Not out loud. Not anywhere but in my head.

“Stupid kid.”

ten

“Okay,” says Mikaela, facing me cross-legged on my bedroom floor. “Let’s try it without the candle this time.”

I open my eyes, sigh, and blow out the tiny flame. My right foot is falling asleep. I flex it a few times and rearrange my legs into a more comfortable position.

“We’ve been trying for half an hour,” I say. “I think it’s hopeless.”

“Come on. One more time, for shits and giggles.” Mi-kaela smiles at me coaxingly.

Fine,” I say, and sigh again. Just once more. I close my eyes.

“Relax, and clear your mind,” she says in a smooth, drawn-out voice. She sounds like an easy-listening radio DJ or my mom when she’s leading weekend yoga. Somehow, I suppress a snort of laughter. “Focus on your breathing … in … and out … ”

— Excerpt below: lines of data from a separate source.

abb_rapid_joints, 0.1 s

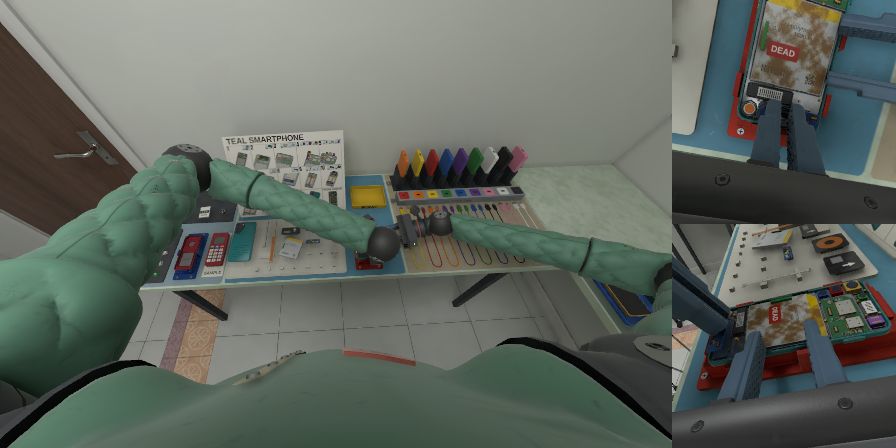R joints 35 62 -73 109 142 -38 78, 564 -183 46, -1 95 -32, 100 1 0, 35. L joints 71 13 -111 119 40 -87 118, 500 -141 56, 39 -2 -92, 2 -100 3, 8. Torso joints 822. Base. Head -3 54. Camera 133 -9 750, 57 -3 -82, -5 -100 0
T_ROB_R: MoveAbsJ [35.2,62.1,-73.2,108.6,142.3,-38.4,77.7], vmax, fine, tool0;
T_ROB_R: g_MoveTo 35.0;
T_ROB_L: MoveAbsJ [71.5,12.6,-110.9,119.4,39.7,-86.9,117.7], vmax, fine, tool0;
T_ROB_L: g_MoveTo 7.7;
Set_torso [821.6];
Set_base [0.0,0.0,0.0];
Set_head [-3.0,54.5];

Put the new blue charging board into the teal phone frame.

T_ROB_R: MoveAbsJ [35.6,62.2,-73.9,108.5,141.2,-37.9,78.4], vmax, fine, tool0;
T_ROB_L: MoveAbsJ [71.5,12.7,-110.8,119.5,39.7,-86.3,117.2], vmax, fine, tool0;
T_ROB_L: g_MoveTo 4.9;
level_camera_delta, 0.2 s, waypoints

I keep the sound of Mikaela’s voice in the back of my mind as I inhale and exhale as calmly as possible. I hear a bird trill suddenly, flying past the window, and my parents moving around downstairs. I can even smell remnants of the candle smoke. The carpet fibers are making my ankles itch. I’m extra-aware of my five senses. But it’s not those senses that I’m trying to tap into.

“Okay. Now, remember your Uncle Randall and how angry you are at him,” Mikaela says, in a flat and hard tone. “How sexist he is, how insensitive.”

My nostrils flare and my breathing quickens.

“He never understood Shiri. He probably makes your Auntie Mina cry. Poor Auntie Mina.”

I inhale sharply, thinking of Auntie Mina, of her bruised shoulder and her bruised feelings. I’m angry, but mostly I just feel sorry for Auntie Mina, and sad.